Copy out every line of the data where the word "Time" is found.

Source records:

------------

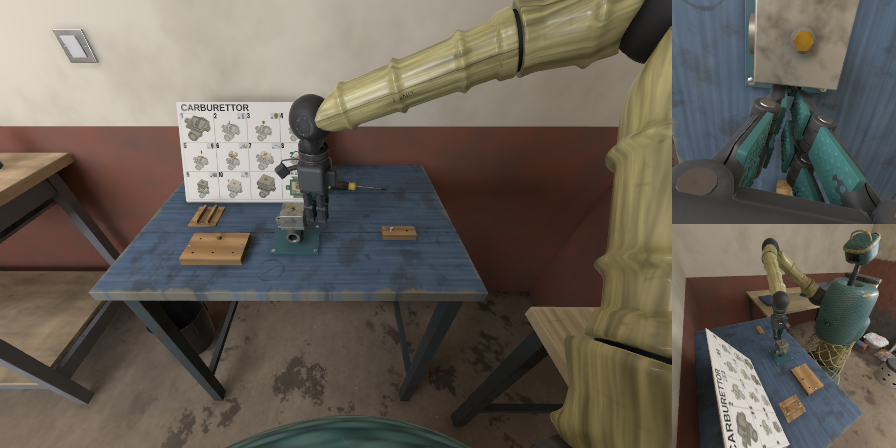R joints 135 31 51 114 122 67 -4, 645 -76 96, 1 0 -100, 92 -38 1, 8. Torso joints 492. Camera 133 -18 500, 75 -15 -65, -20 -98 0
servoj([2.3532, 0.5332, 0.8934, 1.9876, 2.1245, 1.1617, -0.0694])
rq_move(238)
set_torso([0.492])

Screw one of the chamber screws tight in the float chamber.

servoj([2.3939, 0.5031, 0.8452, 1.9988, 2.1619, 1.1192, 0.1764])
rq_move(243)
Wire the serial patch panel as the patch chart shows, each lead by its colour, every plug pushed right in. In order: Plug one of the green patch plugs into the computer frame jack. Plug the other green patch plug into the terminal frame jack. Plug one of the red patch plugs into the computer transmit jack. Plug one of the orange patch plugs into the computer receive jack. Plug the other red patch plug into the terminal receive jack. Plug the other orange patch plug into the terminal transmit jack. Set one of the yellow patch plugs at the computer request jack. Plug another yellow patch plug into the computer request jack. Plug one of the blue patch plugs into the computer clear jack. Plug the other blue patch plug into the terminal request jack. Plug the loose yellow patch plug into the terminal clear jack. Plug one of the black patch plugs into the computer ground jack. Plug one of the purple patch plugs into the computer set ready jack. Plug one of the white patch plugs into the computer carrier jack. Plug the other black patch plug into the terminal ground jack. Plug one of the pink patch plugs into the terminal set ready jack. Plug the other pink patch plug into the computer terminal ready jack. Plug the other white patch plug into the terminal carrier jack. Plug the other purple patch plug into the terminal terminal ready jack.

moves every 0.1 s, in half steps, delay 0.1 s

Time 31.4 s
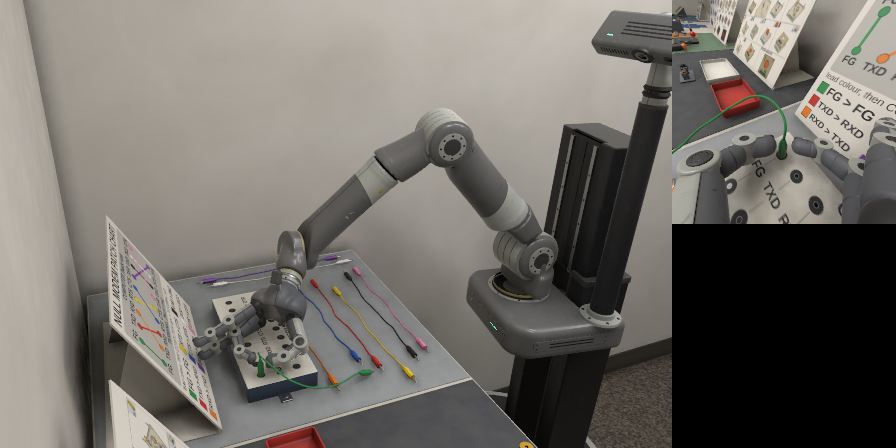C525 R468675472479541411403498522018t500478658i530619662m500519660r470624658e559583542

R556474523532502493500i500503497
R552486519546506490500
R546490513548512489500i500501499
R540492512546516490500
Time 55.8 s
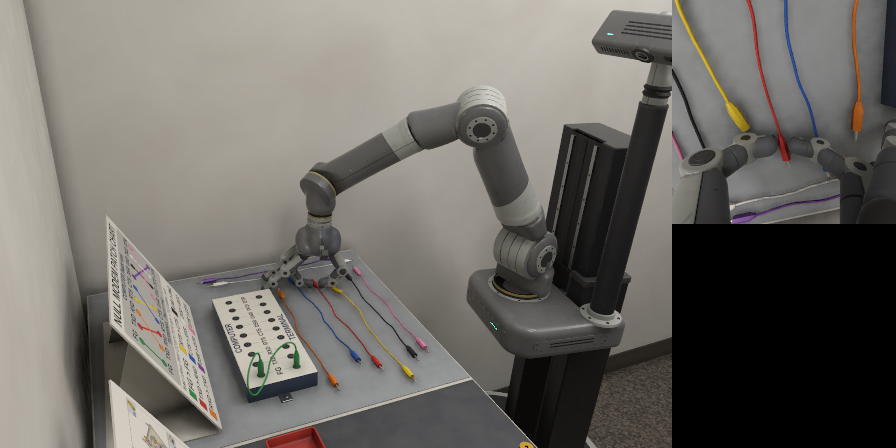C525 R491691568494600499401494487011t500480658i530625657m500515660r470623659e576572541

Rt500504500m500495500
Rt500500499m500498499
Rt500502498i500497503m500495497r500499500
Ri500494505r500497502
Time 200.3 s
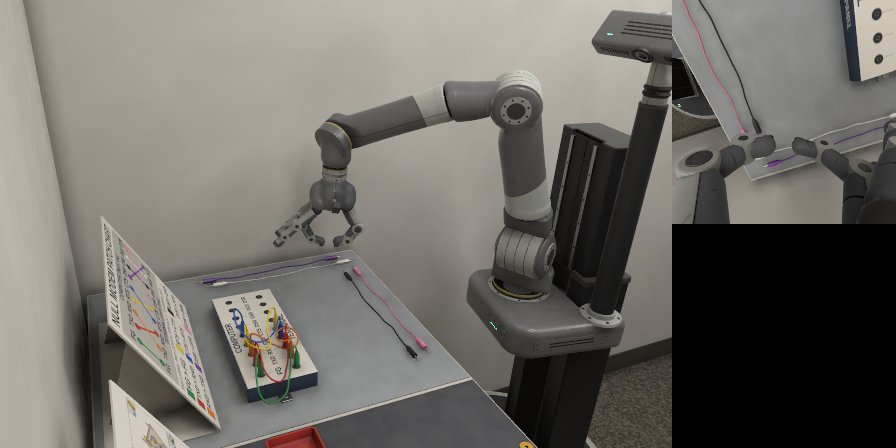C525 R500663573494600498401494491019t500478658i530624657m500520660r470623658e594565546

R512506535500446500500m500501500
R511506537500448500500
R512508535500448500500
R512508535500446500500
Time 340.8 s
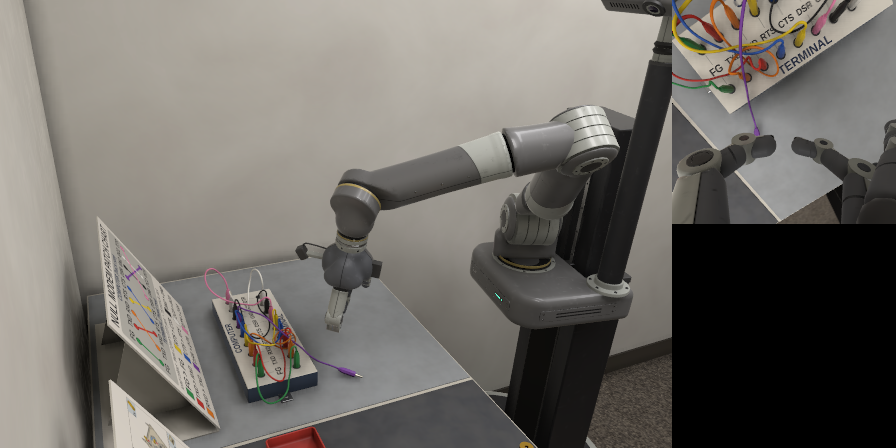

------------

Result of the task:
Time 31.4 s
Time 55.8 s
Time 200.3 s
Time 340.8 s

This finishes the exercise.